Page 102 of Bad & Bossy

Before I could even breathe, his lips crashed against mine, knocking me off balance before his hands grasped my waist to keep me in place.

My heart thundered against my ribs, my body frozen as I tried to take it in. He was here, he was working on getting sober, he was kissing me. I wanted it, yet I hated that I wanted it. I wanted him.

I didn’t move a single muscle when he pulled himself from me, his eyes wide, his demeanor so fucking small again. “I’m sorry,” he breathed, peeling himself from me finger by finger as if he couldn’t bear to let go all at once. “I… I shouldn’t have come.”

My body finally gave way, my layers of ice melting. I grabbed him by the collar of his white button-up and pulled him to me as if he was air and I was fucking suffocating. I wrapped a hand around the back of his neck, feeling the warmth of his skin, forcing him to close in on me again. His forehead pressed to mine, his breathing heavy and uneven, we stood in deafening silence just an inch from each other’s lips.

“I missed you,” he rasped, the little crack in his voice shuddering through my chest.

The pause that thickened the air between us shattered in an instant.

I kissed him as he drove me against the wall a little too roughly. A mumbled apology filled the space between our mouths but I devoured it, savoring the taste of him that I’d missed and imagined every fucking night as I fell asleep. He lifted me, slotting his hips between my legs and forcing them around his waist, desperate for contact anywhere either of us could get it.

With one arm around his neck, I pulled him in tighter, refusing to let him back away if he tried, but from the way his fingers dug into the bare flesh of my thighs and clung to my shirt, I couldn’t imagine a reality where he wanted to leave. He kissed me as if he’d never get the chance to again, as if he needed this more than I did. Maybe he did.

“I’m sorry,” I swallowed, his lips leaving mine only to press against my cheeks, my chin, my jaw. “I’m so sorry. I should have told you about Drew sooner.”

“Don’t be.”

A knot formed at the back of my throat, tainting my words as I tried to speak. “But you’ve missed out on so much,” I said.

My shirt rode up as he held me to the wall, exposing the entirety of my lower half. He didn’t even bat an eye as he pressed a kiss against the tip of my nose. “I know.”

“You missed his first word,” I croaked. The backs of my eyes burned. “You missed his first steps.”

He huffed out a breath as his forehead rested against mine again, his eyes closed tightly, his brows furrowed.

“You missed his birthday.”

“I can’t tell if you’re mad at me for this,” he admitted, and I almost laughed. Almost.

“I’m mad at myself.” I buried my face in the side of his neck, cherishing his warmth and breathing him in. I missed how he smelled. I missed everything about him. “And a little mad at you. But maybe if I’d told you sooner, if I gave you something to cling to, none of this would have?—”

“Stop, baby, stop,” he sighed, one hand coming to rest on the back of my head as if I were seconds from pulling away. “Neither of us knows what would have happened.
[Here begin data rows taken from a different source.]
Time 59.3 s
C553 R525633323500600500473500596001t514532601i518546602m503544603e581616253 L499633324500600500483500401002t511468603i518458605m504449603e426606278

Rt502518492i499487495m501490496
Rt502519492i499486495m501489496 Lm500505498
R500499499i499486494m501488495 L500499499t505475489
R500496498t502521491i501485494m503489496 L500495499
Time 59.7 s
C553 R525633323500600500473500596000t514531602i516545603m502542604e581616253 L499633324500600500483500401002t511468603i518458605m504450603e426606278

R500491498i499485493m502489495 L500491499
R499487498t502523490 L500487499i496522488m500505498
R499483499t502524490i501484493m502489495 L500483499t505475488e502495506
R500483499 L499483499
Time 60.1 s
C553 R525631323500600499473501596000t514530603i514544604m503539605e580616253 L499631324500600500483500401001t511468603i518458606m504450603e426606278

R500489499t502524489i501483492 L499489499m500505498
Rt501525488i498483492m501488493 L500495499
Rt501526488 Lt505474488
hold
I was out of my fucking mind.”

The longer he held me, the more I had time and room to think, and for me, that was never a good thing.

The t-shirt rode up higher around my body, tugging and settling at my waist. The sensation of it pulled me closer to reality, to the situation at hand, to his I’m trying. I wanted this, I wanted him, so fucking badly I could easily lose myself in it. But I couldn’t let that happen, for Drew alone. What I wanted didn’t matter. What he needed mattered.

And Drew needed a father, yes, but more importantly, he needed a father he could rely on. He needed someone that had their shit together. Someone that wasn’t just trying but succeeding.

I’d let my feelings for Cole cloud that.

But I didn’t want to let go, didn’t want to push him away again. I wanted to stay right there, in his arms, invite him back to my bedroom and shut the door to the world. I wanted to love him easily.

The tears came too quickly, too suddenly, as I realized I was making my mind up on something I wanted to live forever in vagueness with. I dug my fingers into the side of his neck, shuddered breaths wracking my chest as I took what I knew would be the last of what I’d get from him for too long.

“What’s—”

“We can’t,” I sobbed, and his grip tightened. “I’m sorry, Cole, but we can’t do this.”

I could feel my weight shift heavily on the wall as he struggled to keep us upright, but I couldn’t bear to pull back, to look at his face, to take in the ways that I knew I was hurting him.

“I need you to be better,” I said, each word cracking the ache in my chest and increasing it tenfold. “I need you to be sober. Fully.”

He held me in silence for what felt like hours but judging by the clock hanging beside my front door, it was only minutes. I cried and he shook, his fingers so deep into my skin that I was sure he’d leave little half-moon bruises from his nails.

Until slowly, finally, with every bit of restraint in both of us, he lowered my legs and set me down.